3. Solving the Producer Concurrency Problem
If you choose Monotonic Sequences for their consumer efficiency, you must solve the producer bottleneck. If Thread A takes ID 100 and Thread B takes ID 101, but B finishes first, the consumer will see 101 and set the watermark. When 100 arrives later, it is incorrectly dropped.
Here are three ways to solve this:
The Hi/Lo Algorithm
To avoid hitting the database for every sequence number, use the Hi/Lo Algorithm:
-
Hi: The database provides a “block” of IDs (e.g., 1000 at a time) to a producer instance.
-
Lo: The producer increments IDs within that block in memory.
This reduces database contention significantly (1 request per 1000 messages) while maintaining uniqueness, though strict monotonicity across multiple producers requires careful partition management.
Log-Based Change Data Capture (CDC)
Instead of generating IDs in the application layer, use the database’s Transaction Log.
- Outbox Pattern: The producer writes the message intent to an
outboxtable in the same transaction as the business logic. - Derive Key: A CDC tool (like Debezium) reads the database Write-Ahead Log (WAL).
- Composite Key: In PostgreSQL, the Log Sequence Number (LSN) is monotonic. The idempotency key becomes {Commit LSN, Event LSN}.
This allows you to “have your cake and eat it too”—high throughput production with monotonic keys for the consumer.
Single-Threaded Partitioning
Tools like Kafka handle this by serializing messages per partition. The “Offset” acts as a naturally monotonic idempotency key. This shifts the complexity from the database to the message broker infrastructure.
4. The “Side Effect” Trap
The atomic transaction model works for database updates. But what if your message processing involves calling an external API (e.g., Stripe, Salesforce)? You cannot rollback a REST call inside a database transaction.
If the DB transaction rolls back but the API call succeeded, you have created a phantom state.

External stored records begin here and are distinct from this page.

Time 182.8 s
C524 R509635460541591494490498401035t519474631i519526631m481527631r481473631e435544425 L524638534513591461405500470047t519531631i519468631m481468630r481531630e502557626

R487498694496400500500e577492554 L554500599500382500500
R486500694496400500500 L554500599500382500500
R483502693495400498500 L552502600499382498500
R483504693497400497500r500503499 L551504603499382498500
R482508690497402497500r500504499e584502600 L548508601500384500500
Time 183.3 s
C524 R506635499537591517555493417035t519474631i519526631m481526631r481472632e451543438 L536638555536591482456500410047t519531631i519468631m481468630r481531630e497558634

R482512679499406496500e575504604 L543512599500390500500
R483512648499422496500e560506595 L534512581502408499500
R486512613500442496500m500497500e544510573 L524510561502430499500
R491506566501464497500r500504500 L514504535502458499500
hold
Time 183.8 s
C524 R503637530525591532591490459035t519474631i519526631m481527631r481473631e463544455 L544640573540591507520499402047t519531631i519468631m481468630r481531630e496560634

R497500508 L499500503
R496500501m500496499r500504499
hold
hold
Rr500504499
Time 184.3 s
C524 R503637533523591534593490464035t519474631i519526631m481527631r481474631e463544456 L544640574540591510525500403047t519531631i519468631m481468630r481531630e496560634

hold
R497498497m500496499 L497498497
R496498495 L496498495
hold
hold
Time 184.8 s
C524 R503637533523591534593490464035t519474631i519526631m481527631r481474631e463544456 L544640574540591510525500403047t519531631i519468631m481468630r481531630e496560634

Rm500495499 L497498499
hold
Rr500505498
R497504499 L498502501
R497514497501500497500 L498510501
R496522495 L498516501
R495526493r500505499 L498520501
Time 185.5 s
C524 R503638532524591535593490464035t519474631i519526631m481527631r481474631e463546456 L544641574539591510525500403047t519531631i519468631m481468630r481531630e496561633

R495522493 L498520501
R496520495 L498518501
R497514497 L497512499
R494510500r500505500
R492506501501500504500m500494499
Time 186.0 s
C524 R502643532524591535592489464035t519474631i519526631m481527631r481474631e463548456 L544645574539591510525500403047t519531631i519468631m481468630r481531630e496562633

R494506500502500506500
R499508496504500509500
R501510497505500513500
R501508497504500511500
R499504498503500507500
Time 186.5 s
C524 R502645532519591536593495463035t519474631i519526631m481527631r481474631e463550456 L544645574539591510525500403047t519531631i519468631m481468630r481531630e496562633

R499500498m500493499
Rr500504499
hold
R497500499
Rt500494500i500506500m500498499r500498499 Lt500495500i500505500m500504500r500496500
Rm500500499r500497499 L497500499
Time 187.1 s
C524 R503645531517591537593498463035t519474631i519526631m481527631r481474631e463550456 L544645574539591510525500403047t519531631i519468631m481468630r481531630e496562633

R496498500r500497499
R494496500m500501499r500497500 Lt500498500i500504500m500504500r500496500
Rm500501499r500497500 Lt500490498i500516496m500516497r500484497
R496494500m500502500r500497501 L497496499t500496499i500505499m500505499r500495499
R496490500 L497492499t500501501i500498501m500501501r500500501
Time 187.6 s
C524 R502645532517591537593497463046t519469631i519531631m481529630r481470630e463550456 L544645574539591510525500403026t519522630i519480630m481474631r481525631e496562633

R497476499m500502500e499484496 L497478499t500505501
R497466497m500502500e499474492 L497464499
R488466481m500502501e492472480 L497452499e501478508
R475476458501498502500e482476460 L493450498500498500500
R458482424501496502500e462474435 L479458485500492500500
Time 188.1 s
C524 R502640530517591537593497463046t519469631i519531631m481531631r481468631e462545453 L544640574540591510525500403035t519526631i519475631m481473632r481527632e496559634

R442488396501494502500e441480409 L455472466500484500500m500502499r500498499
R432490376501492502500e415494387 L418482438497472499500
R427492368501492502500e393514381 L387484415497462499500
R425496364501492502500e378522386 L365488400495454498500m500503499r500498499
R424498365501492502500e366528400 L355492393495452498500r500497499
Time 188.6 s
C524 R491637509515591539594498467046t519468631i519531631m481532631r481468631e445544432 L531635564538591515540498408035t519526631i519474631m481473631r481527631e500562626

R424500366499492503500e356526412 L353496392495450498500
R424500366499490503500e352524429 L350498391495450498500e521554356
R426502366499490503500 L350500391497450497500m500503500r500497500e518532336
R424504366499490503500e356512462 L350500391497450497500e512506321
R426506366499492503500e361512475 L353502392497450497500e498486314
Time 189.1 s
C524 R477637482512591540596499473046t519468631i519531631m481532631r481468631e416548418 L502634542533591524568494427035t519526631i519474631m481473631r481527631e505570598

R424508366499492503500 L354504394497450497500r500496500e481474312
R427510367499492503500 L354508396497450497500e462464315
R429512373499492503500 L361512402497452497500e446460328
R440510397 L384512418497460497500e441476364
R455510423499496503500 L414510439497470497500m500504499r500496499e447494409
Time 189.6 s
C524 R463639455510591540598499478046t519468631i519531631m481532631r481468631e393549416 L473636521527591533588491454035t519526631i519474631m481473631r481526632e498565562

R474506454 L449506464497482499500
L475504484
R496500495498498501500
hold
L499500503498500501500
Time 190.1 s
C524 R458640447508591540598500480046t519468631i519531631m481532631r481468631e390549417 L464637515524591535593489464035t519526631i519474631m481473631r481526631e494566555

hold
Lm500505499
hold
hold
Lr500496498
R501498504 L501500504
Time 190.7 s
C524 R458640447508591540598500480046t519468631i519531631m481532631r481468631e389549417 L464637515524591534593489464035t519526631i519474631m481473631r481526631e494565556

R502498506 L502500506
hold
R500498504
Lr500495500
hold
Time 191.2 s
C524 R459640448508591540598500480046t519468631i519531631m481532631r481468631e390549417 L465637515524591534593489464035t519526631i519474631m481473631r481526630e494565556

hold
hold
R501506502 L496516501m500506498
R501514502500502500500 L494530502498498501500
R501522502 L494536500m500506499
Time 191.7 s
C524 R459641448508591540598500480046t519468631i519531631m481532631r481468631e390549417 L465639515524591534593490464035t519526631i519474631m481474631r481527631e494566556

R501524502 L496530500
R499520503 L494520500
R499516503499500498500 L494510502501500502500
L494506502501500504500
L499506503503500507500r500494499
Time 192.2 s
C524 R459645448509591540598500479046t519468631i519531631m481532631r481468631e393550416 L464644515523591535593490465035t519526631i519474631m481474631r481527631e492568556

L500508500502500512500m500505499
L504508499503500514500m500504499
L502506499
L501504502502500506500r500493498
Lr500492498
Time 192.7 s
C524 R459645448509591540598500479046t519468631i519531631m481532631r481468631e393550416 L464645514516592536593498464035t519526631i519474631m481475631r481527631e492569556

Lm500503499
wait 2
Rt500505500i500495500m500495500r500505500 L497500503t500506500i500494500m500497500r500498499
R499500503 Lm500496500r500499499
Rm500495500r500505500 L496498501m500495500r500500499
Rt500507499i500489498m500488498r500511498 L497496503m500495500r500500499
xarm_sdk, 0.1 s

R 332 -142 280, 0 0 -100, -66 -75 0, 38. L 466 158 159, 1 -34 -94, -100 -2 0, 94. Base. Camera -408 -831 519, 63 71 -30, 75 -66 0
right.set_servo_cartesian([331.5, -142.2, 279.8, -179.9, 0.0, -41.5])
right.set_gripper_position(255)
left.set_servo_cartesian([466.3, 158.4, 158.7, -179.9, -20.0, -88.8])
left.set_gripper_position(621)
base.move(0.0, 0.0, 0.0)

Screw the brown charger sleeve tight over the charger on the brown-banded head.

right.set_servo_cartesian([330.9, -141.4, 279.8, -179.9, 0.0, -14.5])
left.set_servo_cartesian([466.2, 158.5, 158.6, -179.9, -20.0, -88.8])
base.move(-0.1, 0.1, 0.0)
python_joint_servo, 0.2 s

- Solution 1: Idempotency Propagation. Pass your idempotency key to the downstream service. (e.g., Stripe accepts an
Idempotency-Keyheader). - Solution 2: The Saga Pattern. Break the transaction into steps. If the local DB commit fails, trigger a “compensating transaction” (e.g., a refund) to undo the external side effect.
Summary Comparison
| Strategy | Storage Cost (Consumer) | Implementation Complexity | Best Use Case |
|---|---|---|---|
| UUIDv4 | High (Index everything) | Low | Low-to-medium volume; simple setups. |
| UUIDv7/ULID | Medium (Prunable index) | Low | High volume where “retention windows” are acceptable. |
| UUIDv5 | Zero (Deterministic) | Medium | Content-based deduplication; careful regarding false positives. |
| Monotonic / CDC | Very Low (High Watermark) | High (Requires CDC or complex producing) | Massive scale; systems requiring strict ordering; Kafka consumers. |
While TCP guarantees packet ordering at the transport layer, it cannot solve application-level duplicates caused by crash-recovery cycles. Whether you use UUIDs with a TTL or complex CDC pipelines, the principle remains: assume the network will lie to you, and trust only your persisted state.